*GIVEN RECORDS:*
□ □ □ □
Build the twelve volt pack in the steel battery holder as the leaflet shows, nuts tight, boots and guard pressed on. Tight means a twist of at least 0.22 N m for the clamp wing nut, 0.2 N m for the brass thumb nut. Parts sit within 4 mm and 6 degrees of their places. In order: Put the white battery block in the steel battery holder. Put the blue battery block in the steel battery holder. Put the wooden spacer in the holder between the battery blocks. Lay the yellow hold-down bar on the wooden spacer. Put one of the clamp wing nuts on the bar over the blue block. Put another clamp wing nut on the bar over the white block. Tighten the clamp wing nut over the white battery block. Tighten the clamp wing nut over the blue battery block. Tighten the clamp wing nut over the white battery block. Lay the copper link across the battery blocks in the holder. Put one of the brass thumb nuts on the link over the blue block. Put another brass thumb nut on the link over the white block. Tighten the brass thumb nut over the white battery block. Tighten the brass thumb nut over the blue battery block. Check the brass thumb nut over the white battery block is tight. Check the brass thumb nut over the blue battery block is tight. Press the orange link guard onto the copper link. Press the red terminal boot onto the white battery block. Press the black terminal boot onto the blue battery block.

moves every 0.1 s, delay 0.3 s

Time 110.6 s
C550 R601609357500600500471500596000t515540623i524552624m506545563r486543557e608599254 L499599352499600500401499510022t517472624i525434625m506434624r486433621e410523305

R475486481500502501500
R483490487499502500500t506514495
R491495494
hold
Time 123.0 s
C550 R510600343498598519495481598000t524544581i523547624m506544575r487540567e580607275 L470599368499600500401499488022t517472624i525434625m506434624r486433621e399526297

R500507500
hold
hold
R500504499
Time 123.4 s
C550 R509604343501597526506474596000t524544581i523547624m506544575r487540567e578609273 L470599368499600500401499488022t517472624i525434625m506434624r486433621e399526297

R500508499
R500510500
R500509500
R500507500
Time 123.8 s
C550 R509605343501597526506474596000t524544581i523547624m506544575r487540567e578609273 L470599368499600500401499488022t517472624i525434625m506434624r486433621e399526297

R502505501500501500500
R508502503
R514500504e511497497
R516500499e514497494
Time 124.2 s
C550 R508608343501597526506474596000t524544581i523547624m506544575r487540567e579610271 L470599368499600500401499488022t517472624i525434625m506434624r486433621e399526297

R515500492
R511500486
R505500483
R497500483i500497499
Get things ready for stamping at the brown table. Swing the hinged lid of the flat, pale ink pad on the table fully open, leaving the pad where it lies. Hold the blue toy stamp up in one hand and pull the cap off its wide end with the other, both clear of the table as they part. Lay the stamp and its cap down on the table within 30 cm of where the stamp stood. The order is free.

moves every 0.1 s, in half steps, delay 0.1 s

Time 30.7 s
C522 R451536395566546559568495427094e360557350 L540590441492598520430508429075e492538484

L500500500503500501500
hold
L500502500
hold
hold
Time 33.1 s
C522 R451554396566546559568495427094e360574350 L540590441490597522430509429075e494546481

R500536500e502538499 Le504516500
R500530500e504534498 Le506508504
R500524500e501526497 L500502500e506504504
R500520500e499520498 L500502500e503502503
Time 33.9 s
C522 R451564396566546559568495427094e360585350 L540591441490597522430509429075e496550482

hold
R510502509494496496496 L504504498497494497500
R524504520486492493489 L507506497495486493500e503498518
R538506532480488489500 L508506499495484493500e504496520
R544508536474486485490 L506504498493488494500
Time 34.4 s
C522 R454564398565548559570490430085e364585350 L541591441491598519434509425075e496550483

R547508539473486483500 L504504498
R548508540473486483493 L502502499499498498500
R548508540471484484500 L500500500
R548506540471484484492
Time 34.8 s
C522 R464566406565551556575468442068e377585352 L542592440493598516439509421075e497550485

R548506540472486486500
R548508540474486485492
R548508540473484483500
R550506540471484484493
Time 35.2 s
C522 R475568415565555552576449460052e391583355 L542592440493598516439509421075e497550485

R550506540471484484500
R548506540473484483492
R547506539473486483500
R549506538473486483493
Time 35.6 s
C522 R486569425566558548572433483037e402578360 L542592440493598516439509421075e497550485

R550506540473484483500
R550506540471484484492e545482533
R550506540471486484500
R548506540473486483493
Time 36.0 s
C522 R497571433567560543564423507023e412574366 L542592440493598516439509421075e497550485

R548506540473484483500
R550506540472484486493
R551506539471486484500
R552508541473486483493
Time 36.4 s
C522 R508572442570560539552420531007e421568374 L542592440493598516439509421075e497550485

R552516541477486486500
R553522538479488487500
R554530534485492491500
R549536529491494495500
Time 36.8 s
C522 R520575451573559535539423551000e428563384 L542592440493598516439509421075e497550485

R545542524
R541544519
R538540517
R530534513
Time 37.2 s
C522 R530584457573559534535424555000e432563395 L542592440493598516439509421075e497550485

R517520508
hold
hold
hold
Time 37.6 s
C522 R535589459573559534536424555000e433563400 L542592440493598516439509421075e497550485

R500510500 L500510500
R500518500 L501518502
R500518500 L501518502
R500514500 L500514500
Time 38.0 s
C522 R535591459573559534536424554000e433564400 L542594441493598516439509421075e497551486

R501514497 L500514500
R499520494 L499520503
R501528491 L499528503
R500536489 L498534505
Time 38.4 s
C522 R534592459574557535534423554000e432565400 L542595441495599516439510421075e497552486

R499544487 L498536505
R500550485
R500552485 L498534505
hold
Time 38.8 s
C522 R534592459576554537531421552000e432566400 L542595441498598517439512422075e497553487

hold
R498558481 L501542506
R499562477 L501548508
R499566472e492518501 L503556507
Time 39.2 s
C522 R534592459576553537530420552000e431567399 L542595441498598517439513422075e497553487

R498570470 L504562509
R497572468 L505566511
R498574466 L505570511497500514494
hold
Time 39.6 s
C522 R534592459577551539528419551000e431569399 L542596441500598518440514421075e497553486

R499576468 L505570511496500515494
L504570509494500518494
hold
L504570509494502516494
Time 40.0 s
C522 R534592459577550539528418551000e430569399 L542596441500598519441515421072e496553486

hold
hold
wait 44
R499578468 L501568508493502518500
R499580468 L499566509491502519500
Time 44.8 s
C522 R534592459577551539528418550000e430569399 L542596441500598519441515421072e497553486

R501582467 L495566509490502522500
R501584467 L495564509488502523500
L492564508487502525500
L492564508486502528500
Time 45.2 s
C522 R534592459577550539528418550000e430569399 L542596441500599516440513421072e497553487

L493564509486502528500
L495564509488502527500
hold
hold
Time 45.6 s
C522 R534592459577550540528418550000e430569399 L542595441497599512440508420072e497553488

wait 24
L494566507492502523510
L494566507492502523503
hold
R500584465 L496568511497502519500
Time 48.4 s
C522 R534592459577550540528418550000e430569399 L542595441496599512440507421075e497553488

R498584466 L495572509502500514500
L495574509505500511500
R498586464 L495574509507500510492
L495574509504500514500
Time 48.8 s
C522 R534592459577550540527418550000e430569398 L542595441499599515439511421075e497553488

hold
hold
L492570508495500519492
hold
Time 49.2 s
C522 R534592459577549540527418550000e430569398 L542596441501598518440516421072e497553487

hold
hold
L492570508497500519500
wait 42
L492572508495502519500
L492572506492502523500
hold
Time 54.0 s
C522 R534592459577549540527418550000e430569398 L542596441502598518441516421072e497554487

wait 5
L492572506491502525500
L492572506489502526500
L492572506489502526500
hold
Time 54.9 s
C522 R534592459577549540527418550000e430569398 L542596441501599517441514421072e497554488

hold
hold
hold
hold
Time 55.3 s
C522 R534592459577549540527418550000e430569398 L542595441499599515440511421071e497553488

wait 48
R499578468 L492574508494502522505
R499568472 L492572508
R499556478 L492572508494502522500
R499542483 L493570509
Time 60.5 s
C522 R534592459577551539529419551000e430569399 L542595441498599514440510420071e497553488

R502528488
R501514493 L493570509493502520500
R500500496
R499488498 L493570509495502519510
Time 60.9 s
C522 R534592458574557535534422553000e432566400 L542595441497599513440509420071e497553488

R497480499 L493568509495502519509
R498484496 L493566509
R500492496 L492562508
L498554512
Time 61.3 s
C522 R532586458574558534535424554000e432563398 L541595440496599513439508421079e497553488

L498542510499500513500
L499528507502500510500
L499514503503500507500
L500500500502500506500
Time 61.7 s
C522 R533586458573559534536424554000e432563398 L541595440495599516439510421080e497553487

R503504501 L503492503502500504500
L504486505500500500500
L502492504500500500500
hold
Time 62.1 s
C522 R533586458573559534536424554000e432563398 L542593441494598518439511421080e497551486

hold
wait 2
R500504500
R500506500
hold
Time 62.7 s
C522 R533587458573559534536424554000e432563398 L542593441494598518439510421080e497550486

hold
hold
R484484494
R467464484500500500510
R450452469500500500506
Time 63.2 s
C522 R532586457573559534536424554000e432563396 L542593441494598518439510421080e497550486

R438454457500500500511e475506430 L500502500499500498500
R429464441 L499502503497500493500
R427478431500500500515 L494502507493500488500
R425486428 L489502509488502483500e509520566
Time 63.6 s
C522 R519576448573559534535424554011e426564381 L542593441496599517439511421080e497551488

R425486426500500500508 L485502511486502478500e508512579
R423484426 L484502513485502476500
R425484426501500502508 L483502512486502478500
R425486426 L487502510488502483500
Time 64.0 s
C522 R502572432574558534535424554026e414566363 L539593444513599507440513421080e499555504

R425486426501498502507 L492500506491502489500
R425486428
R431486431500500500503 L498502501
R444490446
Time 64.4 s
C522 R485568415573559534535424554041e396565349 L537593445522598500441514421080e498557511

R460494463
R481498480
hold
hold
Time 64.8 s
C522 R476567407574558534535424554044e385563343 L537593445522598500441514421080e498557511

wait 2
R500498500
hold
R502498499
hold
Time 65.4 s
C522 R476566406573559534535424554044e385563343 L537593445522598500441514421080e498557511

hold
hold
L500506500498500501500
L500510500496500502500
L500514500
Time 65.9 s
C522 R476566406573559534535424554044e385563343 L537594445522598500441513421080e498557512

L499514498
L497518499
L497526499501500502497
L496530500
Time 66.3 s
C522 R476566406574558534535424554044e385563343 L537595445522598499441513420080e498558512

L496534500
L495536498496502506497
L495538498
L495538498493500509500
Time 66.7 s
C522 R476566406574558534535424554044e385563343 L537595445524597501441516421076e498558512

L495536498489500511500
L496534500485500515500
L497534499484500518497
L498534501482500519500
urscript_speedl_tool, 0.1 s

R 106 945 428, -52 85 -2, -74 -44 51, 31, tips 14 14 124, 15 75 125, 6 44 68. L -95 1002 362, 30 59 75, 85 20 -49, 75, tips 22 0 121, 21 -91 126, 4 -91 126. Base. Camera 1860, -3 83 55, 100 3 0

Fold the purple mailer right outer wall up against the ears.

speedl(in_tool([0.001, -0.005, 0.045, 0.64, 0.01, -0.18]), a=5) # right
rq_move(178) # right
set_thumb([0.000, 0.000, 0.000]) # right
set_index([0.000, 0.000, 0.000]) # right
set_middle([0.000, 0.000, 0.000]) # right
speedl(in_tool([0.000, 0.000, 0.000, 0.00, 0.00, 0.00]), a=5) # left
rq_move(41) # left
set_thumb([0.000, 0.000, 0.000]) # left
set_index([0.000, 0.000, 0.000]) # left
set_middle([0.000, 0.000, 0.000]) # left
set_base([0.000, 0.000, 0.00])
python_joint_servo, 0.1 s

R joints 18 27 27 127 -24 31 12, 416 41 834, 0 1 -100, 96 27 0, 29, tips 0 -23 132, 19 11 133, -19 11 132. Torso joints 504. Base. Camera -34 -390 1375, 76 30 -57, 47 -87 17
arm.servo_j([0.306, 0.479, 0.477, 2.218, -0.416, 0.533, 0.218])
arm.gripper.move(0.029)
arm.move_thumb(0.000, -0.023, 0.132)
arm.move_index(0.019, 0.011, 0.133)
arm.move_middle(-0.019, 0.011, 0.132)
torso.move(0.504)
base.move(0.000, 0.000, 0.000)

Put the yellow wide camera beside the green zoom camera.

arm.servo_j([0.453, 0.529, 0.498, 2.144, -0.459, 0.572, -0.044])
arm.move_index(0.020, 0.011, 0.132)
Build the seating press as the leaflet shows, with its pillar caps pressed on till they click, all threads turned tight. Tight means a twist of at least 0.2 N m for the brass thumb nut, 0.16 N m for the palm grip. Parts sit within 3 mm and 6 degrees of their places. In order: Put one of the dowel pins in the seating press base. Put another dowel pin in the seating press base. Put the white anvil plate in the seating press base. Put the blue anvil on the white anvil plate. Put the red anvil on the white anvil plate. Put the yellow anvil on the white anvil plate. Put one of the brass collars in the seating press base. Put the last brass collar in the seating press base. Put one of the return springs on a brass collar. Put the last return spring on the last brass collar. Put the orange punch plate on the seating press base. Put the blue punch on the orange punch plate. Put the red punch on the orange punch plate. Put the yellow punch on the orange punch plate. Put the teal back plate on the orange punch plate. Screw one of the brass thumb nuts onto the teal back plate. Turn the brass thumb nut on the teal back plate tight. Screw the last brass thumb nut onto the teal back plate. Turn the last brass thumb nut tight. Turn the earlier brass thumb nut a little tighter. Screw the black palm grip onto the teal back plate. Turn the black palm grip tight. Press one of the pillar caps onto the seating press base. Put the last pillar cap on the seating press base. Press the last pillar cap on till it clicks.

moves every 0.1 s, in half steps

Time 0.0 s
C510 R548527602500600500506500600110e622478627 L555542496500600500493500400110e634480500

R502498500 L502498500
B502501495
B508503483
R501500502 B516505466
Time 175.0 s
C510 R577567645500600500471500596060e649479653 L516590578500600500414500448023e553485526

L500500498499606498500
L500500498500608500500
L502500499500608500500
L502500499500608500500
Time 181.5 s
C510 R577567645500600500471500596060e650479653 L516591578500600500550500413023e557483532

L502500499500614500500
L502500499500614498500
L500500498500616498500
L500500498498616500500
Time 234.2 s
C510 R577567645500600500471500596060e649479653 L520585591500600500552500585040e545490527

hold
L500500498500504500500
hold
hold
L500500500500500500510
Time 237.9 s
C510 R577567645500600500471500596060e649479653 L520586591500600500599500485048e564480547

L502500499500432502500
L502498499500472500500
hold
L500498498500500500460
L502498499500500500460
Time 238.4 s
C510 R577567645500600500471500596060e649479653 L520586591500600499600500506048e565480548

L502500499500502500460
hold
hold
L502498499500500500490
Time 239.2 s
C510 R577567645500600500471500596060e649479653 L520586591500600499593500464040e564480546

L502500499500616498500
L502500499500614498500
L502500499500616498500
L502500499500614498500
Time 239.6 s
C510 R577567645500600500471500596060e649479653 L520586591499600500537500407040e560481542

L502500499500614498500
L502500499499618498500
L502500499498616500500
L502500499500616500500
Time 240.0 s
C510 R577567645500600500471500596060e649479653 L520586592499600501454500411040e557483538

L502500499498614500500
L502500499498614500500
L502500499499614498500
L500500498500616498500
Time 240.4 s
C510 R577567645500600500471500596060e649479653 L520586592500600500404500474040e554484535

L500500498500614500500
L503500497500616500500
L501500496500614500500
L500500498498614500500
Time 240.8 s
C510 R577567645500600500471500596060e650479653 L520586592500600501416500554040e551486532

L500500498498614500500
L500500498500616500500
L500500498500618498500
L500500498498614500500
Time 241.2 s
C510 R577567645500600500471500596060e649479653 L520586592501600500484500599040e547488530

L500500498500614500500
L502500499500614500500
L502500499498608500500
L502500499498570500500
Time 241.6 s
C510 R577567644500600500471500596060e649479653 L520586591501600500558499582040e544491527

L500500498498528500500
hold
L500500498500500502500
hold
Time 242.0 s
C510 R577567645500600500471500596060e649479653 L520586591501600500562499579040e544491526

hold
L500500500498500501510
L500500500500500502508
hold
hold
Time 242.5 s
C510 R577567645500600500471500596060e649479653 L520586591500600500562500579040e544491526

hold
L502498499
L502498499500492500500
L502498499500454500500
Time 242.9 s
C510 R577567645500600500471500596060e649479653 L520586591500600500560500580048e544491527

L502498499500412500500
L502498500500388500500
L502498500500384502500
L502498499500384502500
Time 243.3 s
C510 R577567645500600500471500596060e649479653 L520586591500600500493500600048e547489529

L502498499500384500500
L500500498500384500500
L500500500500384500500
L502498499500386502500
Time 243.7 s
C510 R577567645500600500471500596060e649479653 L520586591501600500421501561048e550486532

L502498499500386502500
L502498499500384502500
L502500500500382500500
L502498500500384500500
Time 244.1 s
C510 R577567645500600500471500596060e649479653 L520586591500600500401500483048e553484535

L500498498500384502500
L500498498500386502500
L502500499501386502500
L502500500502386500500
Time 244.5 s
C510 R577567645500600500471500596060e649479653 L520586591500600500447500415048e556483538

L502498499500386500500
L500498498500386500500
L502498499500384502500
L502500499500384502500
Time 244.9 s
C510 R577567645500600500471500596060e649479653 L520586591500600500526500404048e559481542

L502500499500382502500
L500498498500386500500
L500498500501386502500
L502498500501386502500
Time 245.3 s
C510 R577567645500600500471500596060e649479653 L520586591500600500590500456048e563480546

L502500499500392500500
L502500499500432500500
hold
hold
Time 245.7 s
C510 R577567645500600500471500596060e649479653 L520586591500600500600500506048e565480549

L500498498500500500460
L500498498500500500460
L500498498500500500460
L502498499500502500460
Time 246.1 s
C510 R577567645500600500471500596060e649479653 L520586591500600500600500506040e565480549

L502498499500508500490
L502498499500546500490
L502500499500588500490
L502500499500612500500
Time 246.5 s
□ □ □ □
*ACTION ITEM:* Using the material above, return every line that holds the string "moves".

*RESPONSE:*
moves every 0.1 s, delay 0.3 s
moves every 0.1 s, in half steps, delay 0.1 s
moves every 0.1 s, in half steps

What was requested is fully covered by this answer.